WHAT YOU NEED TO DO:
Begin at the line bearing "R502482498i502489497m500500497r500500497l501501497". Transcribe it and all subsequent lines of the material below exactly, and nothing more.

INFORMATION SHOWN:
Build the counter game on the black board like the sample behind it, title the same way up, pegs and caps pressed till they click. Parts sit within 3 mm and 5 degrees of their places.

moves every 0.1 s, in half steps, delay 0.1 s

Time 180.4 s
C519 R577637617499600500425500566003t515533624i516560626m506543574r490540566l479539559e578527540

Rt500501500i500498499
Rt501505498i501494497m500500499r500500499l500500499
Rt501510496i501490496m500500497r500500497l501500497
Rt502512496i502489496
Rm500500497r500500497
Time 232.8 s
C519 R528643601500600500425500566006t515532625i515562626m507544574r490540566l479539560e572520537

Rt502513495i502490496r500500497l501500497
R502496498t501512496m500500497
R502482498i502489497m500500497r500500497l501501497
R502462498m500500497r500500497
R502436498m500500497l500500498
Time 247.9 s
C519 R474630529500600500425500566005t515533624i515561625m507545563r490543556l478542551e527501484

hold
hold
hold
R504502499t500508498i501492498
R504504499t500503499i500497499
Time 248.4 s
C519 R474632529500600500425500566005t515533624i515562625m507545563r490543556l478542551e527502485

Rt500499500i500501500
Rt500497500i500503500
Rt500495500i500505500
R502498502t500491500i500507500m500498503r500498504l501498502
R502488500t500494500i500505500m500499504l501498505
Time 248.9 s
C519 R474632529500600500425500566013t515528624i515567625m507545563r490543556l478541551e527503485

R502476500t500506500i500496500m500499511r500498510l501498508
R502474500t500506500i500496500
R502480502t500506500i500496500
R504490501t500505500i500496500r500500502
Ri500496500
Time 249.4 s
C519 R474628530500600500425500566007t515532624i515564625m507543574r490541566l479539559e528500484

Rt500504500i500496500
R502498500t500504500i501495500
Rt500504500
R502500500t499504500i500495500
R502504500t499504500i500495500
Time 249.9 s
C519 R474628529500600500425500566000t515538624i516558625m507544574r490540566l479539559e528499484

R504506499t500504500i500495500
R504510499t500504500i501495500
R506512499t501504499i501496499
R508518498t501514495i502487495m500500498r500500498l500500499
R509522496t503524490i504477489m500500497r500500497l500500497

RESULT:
R502482498i502489497m500500497r500500497l501501497
R502462498m500500497r500500497
R502436498m500500497l500500498
Time 247.9 s
C519 R474630529500600500425500566005t515533624i515561625m507545563r490543556l478542551e527501484

hold
hold
hold
R504502499t500508498i501492498
R504504499t500503499i500497499
Time 248.4 s
C519 R474632529500600500425500566005t515533624i515562625m507545563r490543556l478542551e527502485

Rt500499500i500501500
Rt500497500i500503500
Rt500495500i500505500
R502498502t500491500i500507500m500498503r500498504l501498502
R502488500t500494500i500505500m500499504l501498505
Time 248.9 s
C519 R474632529500600500425500566013t515528624i515567625m507545563r490543556l478541551e527503485

R502476500t500506500i500496500m500499511r500498510l501498508
R502474500t500506500i500496500
R502480502t500506500i500496500
R504490501t500505500i500496500r500500502
Ri500496500
Time 249.4 s
C519 R474628530500600500425500566007t515532624i515564625m507543574r490541566l479539559e528500484

Rt500504500i500496500
R502498500t500504500i501495500
Rt500504500
R502500500t499504500i500495500
R502504500t499504500i500495500
Time 249.9 s
C519 R474628529500600500425500566000t515538624i516558625m507544574r490540566l479539559e528499484

R504506499t500504500i500495500
R504510499t500504500i501495500
R506512499t501504499i501496499
R508518498t501514495i502487495m500500498r500500498l500500499
R509522496t503524490i504477489m500500497r500500497l500500497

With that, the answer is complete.